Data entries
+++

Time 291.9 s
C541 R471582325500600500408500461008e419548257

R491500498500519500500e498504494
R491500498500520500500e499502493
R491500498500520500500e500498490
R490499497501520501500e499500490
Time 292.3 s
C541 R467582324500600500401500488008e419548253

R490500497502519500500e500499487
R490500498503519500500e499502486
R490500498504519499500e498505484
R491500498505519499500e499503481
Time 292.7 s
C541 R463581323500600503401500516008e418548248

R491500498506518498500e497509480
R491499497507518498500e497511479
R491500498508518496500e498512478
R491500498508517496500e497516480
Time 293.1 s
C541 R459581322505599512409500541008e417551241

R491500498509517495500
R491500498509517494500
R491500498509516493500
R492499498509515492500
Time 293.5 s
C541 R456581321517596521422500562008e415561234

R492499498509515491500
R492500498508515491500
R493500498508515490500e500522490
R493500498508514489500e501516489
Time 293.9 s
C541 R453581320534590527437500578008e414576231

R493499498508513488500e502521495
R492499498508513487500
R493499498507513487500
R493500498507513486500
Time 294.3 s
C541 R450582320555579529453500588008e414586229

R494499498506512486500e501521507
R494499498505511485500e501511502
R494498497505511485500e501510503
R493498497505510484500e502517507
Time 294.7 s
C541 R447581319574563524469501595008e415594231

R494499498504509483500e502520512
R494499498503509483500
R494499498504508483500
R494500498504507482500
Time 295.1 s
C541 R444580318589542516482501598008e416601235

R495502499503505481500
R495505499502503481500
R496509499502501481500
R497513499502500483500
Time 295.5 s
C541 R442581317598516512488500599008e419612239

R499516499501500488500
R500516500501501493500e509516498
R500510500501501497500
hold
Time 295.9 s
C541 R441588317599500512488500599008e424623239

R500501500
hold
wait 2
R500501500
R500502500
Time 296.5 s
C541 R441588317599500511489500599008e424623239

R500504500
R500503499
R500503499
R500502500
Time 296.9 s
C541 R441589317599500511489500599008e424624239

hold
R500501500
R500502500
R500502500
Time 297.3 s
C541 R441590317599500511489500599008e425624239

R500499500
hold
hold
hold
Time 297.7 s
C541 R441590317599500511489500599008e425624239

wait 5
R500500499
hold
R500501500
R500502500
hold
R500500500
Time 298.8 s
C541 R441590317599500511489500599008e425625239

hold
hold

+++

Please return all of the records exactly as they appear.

Time 291.9 s
C541 R471582325500600500408500461008e419548257

R491500498500519500500e498504494
R491500498500520500500e499502493
R491500498500520500500e500498490
R490499497501520501500e499500490
Time 292.3 s
C541 R467582324500600500401500488008e419548253

R490500497502519500500e500499487
R490500498503519500500e499502486
R490500498504519499500e498505484
R491500498505519499500e499503481
Time 292.7 s
C541 R463581323500600503401500516008e418548248

R491500498506518498500e497509480
R491499497507518498500e497511479
R491500498508518496500e498512478
R491500498508517496500e497516480
Time 293.1 s
C541 R459581322505599512409500541008e417551241

R491500498509517495500
R491500498509517494500
R491500498509516493500
R492499498509515492500
Time 293.5 s
C541 R456581321517596521422500562008e415561234

R492499498509515491500
R492500498508515491500
R493500498508515490500e500522490
R493500498508514489500e501516489
Time 293.9 s
C541 R453581320534590527437500578008e414576231

R493499498508513488500e502521495
R492499498508513487500
R493499498507513487500
R493500498507513486500
Time 294.3 s
C541 R450582320555579529453500588008e414586229

R494499498506512486500e501521507
R494499498505511485500e501511502
R494498497505511485500e501510503
R493498497505510484500e502517507
Time 294.7 s
C541 R447581319574563524469501595008e415594231

R494499498504509483500e502520512
R494499498503509483500
R494499498504508483500
R494500498504507482500
Time 295.1 s
C541 R444580318589542516482501598008e416601235

R495502499503505481500
R495505499502503481500
R496509499502501481500
R497513499502500483500
Time 295.5 s
C541 R442581317598516512488500599008e419612239

R499516499501500488500
R500516500501501493500e509516498
R500510500501501497500
hold
Time 295.9 s
C541 R441588317599500512488500599008e424623239

R500501500
hold
wait 2
R500501500
R500502500
Time 296.5 s
C541 R441588317599500511489500599008e424623239

R500504500
R500503499
R500503499
R500502500
Time 296.9 s
C541 R441589317599500511489500599008e424624239

hold
R500501500
R500502500
R500502500
Time 297.3 s
C541 R441590317599500511489500599008e425624239

R500499500
hold
hold
hold
Time 297.7 s
C541 R441590317599500511489500599008e425624239

wait 5
R500500499
hold
R500501500
R500502500
hold
R500500500
Time 298.8 s
C541 R441590317599500511489500599008e425625239

hold
hold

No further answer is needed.